Le texte est parfois faiblement encré ou encore la mauvaise qualité du papier fait que le texte au verso ressort un peu derrière le recto que vous lisez. - Faire paraître un journal clandestin était un tour de force, et les interruptions temporaires n’étaient pas rares. Pour les dissimuler (car cette presse était aussi une arme psychologique), il arrive que la numérotation « fasse des bonds » (on passe du n° 17 au n°21), ou ne soit pas continue afin de ménager l’avenir (on numérote par mois : n° 1 de mai 1942…). Le nombre exact de numéros parus pour un même titre est assez souvent inconnu ou incertain en l’état actuel des recherches. Et il peut arriver que l’ordre même des numéros présente des incertitudes (surtout quand le titre comporte des exemplaires sans numéro, marqués ou non « numéro spécial »).
- Parfois, vous aurez l’impression que la BnF a numérisé deux fois le même numéro, mais attention ! un même numéro a pu être imprimé en plusieurs endroits différents, avec des compositions typographiques un peu différentes. Ceci justifie que les deux soient dans la collection.
- Enfin, et surtout, n’oubliez pas qu’en plus d’être une presse de contre-propagande qui use souvent du bluff, la presse clandestine n’avait pas, en régime de censure, les moyens « normaux » de vérifier ses informations.
Donc, beaucoup d’informations factuelles figurant dans cette presse ne peuvent être admises aujourd’hui sans être croisées avec d’autres sources. Quelques exemples :
- Les attaques nominales contre des collaborateurs de petite envergure, qui prennent parfois la forme de « listes noires » à partir de 1943.

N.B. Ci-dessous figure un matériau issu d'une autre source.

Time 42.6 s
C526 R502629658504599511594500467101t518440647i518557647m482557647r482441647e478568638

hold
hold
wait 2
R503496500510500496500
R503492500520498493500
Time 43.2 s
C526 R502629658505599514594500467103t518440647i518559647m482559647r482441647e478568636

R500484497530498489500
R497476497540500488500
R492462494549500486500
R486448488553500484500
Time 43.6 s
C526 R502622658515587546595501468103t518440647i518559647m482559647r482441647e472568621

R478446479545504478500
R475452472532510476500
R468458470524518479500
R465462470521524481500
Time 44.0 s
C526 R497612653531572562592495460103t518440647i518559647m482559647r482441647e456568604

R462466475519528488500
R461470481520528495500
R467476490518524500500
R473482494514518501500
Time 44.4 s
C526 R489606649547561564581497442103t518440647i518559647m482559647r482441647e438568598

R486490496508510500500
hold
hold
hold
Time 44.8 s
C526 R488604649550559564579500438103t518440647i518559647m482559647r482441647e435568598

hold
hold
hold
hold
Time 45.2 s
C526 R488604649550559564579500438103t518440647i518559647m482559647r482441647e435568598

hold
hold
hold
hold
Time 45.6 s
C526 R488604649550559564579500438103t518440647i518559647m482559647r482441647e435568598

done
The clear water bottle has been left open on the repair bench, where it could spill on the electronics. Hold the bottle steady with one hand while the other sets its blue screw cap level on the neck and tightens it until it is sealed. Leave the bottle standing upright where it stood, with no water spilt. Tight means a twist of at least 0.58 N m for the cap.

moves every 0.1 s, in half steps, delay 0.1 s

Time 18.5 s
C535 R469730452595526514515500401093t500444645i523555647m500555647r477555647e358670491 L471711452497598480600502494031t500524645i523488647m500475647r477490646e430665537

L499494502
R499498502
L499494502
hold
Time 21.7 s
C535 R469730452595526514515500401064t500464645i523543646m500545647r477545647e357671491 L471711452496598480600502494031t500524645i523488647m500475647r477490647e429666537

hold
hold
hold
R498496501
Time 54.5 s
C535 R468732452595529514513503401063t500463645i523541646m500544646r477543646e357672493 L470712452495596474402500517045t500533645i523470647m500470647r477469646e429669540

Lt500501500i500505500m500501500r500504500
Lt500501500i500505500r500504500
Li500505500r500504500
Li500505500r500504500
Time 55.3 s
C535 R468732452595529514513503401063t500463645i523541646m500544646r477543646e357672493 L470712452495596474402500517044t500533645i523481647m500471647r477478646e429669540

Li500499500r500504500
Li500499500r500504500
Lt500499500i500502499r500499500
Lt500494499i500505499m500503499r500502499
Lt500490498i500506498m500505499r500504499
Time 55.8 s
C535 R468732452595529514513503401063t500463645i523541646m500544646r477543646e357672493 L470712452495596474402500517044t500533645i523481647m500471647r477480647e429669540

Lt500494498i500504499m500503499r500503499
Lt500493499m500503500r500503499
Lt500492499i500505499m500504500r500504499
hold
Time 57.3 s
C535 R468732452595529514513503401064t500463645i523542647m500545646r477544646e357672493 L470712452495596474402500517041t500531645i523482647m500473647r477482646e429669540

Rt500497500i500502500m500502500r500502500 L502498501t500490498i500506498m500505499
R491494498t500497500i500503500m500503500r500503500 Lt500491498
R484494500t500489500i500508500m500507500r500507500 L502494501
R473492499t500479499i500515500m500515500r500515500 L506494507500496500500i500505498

- Les listes de sabotages ou d’actions armées menées par la Résistance, dont le nombre et le résultat sont souvent surévalués (par bluff ou/et faute d’accès aux rapports officiels concernant ces actions).
À propos du catalogue des périodiques clandestins de la BnF
Ce catalogue, qui devrait être bientôt téléchargeable sur le blog Gallica est un instrument de travail précieux par les indications qu’il contient, pour certains titres : rédacteurs, imprimeurs, etc. C’est une source irremplaçable, mais non un travail historique : il a été rédigé en 1954 à partir des informations données par les résistants survivants, les auteurs étant parfaitement conscients des « erreurs, voire des lacunes graves » qu’il pouvait comporter (cf. introd, p. 23). Pour connaître l’histoire précise d’un titre et de ceux qui l’ont animé, il faut donc croiser ces informations avec les travaux postérieurs des historiens, lorsqu’ils existent.
Pistes pédagogiques pour le CNRD 2013
Téléchargez ou imprimez le fichier « 25 périodiques clandestins de la BnF »
Il vous présente les périodiques clandestins les plus connus, avec quelques commentaires de la Fondation de la Résistance : cote BnF pour les repérer dans Gallica, organisation clandestine à l’origine du journal, infos sur les exemplaires reproduits dans Gallica, bibliographie. Vous pouvez y accéder sur www.fondationresistance.org, par la rubrique « Actions pédagogiques » → « Concours de la Résistance » → « Préparer le concours 2012-2013 », ou bien à partir de la brochure numérique du CNRD (page 11, lien à partir de « titres répertoriés »).
Conseils et astuces
Pour travailler sur le contenu d’un journal sur Gallica, un conseil afin d’éviter les aléas des connexions internet : utilisez la fonction « télécharger », qui apparaît en haut à droite quand vous consultez un numéro (= après avoir cliqué sur « accéder au document »). Téléchargez sur votre ordinateur le ou les numéros sur le(s)quel(s) vous voulez travailler.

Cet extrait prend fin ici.